4 Hughenden Manor, April 13 (1876)
Snow, snow, snow! Never ceasing snow! A lonely house and never ceasing snow!
5 8 Salisbury Street, Liverpool Jan 26 1881
I hear the Thames is frozen and an ox roasted whole. Today there is a thaw, and the frostings, which have been a lovely fairyland on the publicans’ windows, are vanished from the panes.
6 Ravenna. January 31st. 1820
Weather here has been dreadful—Snow several feet— —fiume broke down a bridge — and flooded who knows how many Campi, — then rain came and it is still thawing.
7 Lucerne, Aug. 19. 1820
This journey led us over high ground, and for fifteen leagues along the base of the loftiest Alps, which reared their bare or snow-clad ridges and pikes, in a clear atmosphere, with fleecy clouds now and then settling upon and gathering round them.

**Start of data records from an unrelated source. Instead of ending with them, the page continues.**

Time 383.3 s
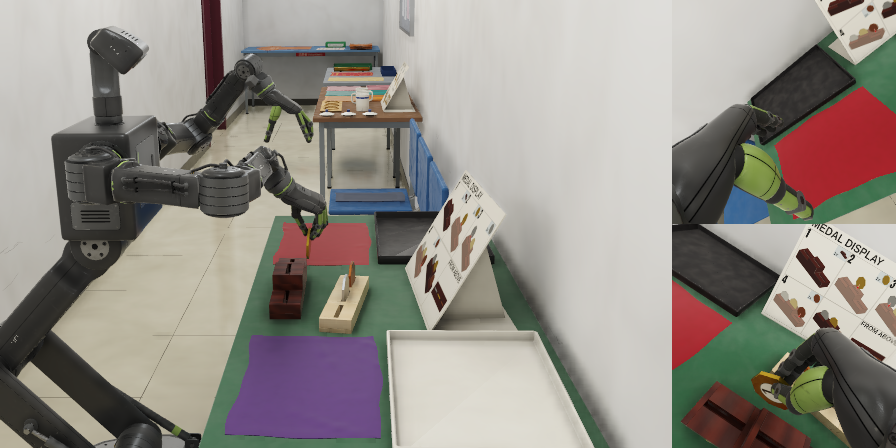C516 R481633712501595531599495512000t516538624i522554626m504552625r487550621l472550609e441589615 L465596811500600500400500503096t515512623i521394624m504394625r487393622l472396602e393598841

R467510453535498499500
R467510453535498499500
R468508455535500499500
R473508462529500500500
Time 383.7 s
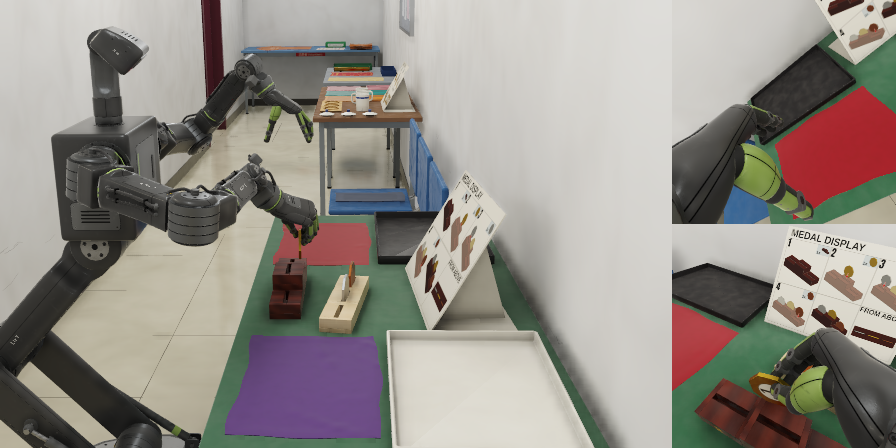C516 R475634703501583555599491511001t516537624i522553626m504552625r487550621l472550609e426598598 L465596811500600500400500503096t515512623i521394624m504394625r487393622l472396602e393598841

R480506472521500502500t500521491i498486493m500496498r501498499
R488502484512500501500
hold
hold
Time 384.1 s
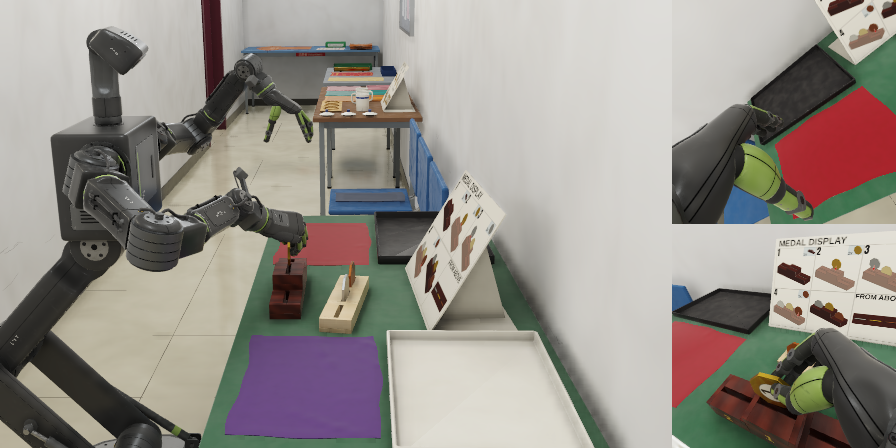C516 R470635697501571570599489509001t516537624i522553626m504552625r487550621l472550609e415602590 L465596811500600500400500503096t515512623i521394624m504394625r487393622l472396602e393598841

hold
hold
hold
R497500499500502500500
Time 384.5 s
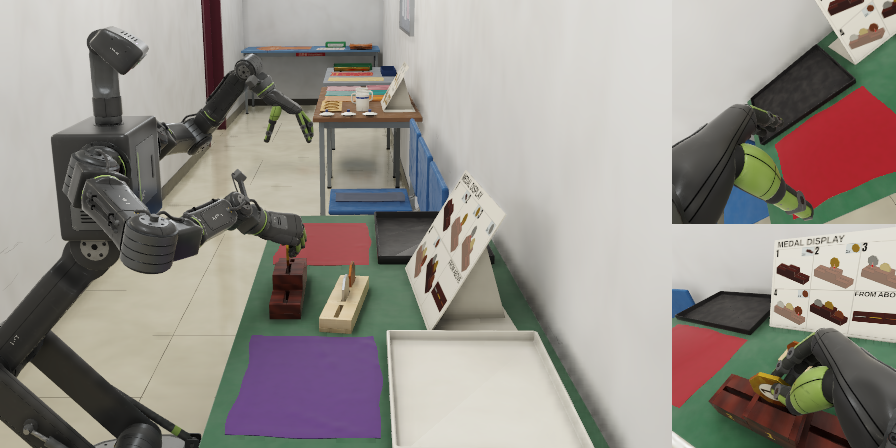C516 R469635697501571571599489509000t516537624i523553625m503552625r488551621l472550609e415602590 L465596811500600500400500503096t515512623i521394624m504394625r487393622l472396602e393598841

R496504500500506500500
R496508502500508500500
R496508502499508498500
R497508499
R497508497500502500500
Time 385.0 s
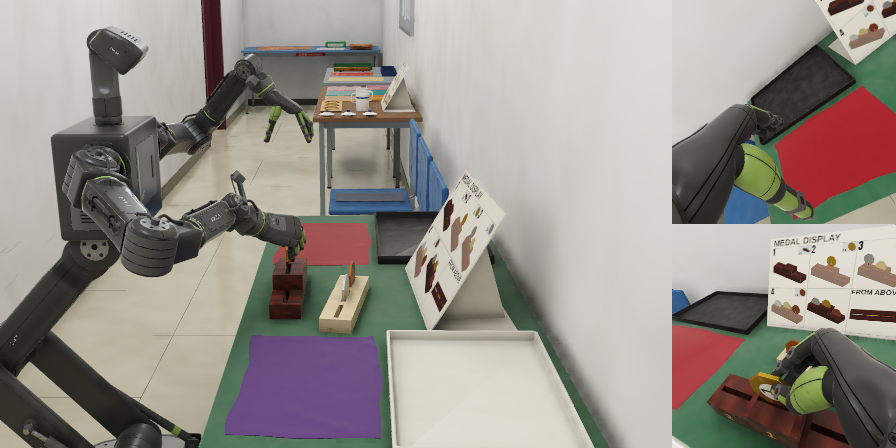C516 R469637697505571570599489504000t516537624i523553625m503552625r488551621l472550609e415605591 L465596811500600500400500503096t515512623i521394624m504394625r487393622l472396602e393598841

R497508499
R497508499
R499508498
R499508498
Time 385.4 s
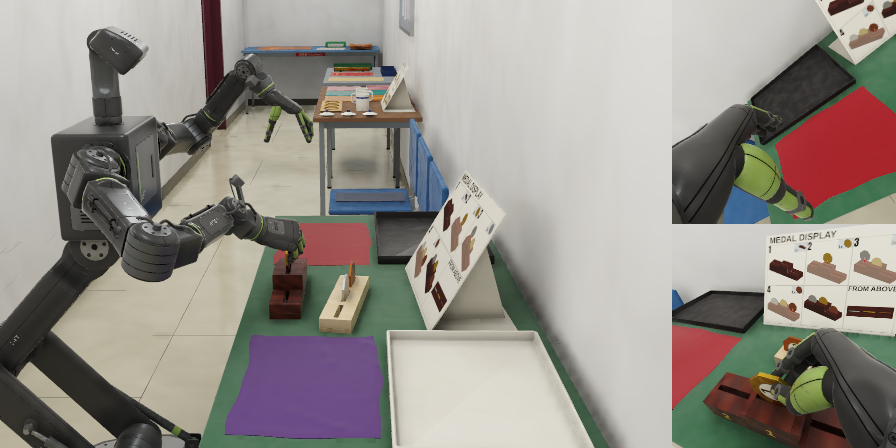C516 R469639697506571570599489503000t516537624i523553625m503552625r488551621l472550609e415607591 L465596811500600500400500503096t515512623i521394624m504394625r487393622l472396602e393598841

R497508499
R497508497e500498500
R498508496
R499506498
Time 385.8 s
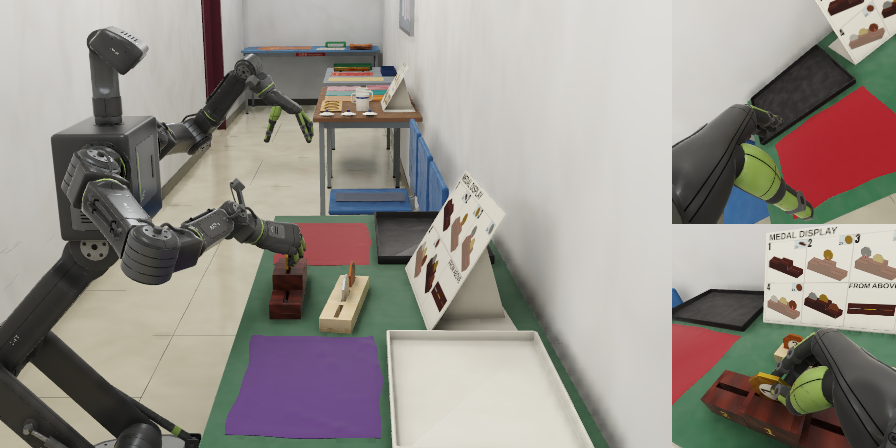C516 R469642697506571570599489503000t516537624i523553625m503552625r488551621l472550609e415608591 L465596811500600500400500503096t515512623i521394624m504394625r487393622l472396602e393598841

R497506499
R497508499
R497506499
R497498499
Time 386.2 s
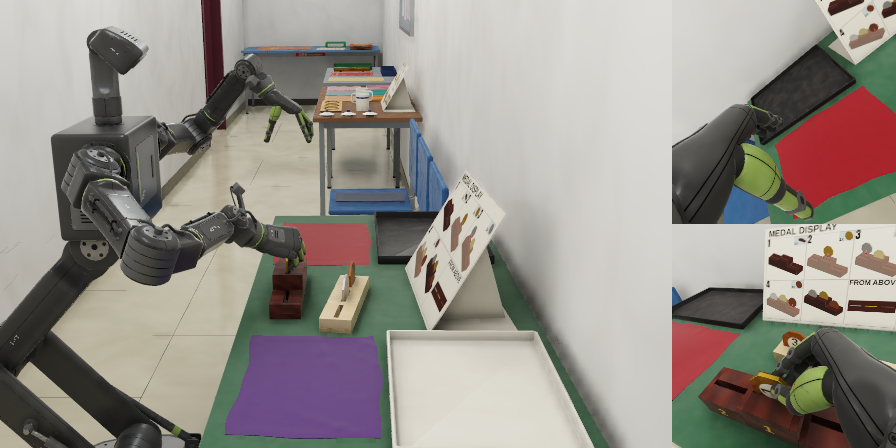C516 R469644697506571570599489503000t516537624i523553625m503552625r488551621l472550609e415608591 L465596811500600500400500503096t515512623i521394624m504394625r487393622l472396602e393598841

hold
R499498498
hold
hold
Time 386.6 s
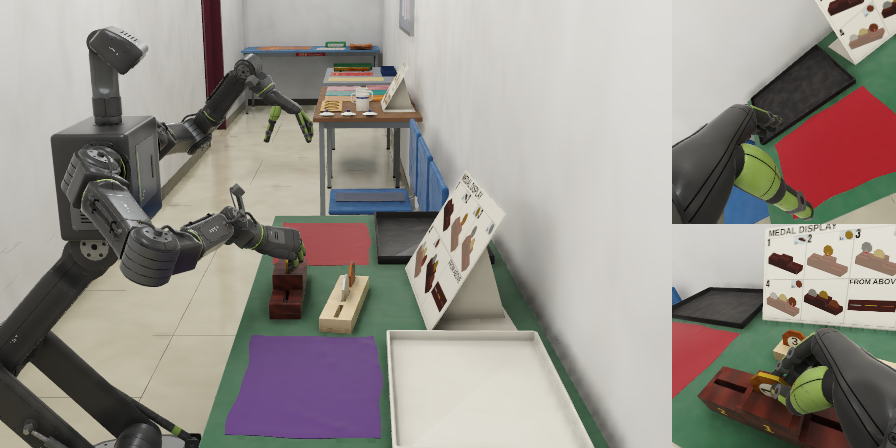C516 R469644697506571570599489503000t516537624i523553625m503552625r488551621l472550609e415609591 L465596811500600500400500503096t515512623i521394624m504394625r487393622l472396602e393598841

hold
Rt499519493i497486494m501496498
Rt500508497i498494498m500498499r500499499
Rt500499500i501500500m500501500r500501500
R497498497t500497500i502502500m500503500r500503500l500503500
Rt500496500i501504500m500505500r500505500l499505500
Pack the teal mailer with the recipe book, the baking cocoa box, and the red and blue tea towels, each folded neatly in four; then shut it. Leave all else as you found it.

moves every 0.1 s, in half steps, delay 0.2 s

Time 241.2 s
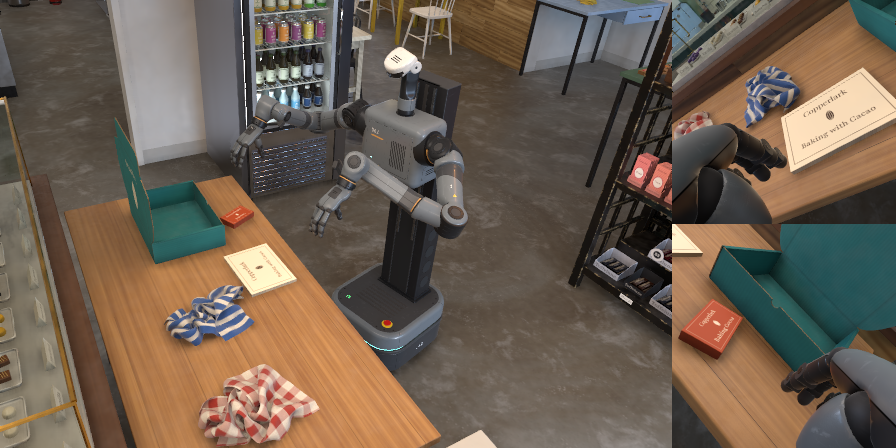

We heard and saw several avalanches; they are announced by a sound like thunder, but more metallic.
8 Café du Nord, Geneva, 1 April (1899)
After the chill virginity of Swiss Alps and snow, I long for the red flowers of life that stain the feet of summer in Italy.
9 32 Pearson Park, Hull, 25 January 1963
Nice to hear from you — a slight thaw making me feel a little less brass-monkey-like, I pick up my pen.
10 Edinburgh, 25 November 1825
There is nothing which some experience with letters has brought me more to despise than the puffing of friends, or the rumours circulated by enemies. I would as soon buffet with the snowflakes which are falling on my window at this moment, as I would try to contradict idle rumours and combat unfounded imaginations.